The workflow: from question to answer
Ask My Data runs a tight, repeatable sequence for every question:
1
Discover schema & volumes — reads available tables/columns in your configured
catalog/schema and lists files in volumes.
Databricks API · schema introspection
2
Generate SQL or a file retrieval plan — interprets the question, maps it to the
right tables, and produces safe, read-only SQL (or a plan to fetch the right file).
natural language interpretation · SQL generation
3
Execute / retrieve — runs the query against Databricks, or downloads the file via
REST API and extracts its content.
databricks-sql-connector · query execution
4
Format results — shows the generated SQL for transparency, presents data in a clean
table view, and generates a short answer summary.
result formatting · summary generation
Example questions (copy/paste)
"How many claims are filed for each policy type?"
"Show all policies where coverage limits exceed $5 million"
"Which broker has the most claims in the last 90 days?"
"List open claims with payout greater than $50,000"
What the agent returns
- Generated SQL (or retrieval plan) so users can audit logic.
- Query Results as a readable table (or extracted file content).
- Answer Summary in plain English with key takeaways.
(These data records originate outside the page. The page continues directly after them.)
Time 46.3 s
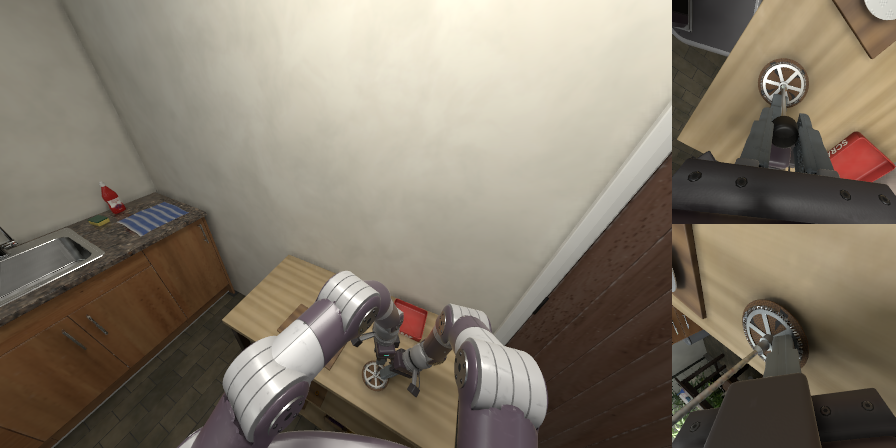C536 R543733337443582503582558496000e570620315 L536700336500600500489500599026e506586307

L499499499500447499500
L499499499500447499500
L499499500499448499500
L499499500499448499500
- Row count & notable observations to avoid “looks right” ambiguity.
Transparency by design
Ask My Data doesn’t treat SQL as a black box. It displays the SQL it generated so users
understand what was run (and analysts can quickly spot when a question mapped to the wrong
table relationship).
SELECT policy_type, COUNT(*) AS claim_count
FROM <catalog>.<schema>.claims
GROUP BY policy_type
ORDER BY claim_count DESC
LIMIT 50;
Key capabilities (and limits)
- Read-only access: only SELECT queries are generated (no writes/DDL).
- Auto-discovery: tables and columns come from the live Databricks
schema.
- Smart JOIN mapping: relationships across claims, policies, customers,
reinsurance, and submissions.
- Error handling: connection/query failures handled gracefully with
optional retry.
- Query limits: LIMIT clauses prevent runaway queries.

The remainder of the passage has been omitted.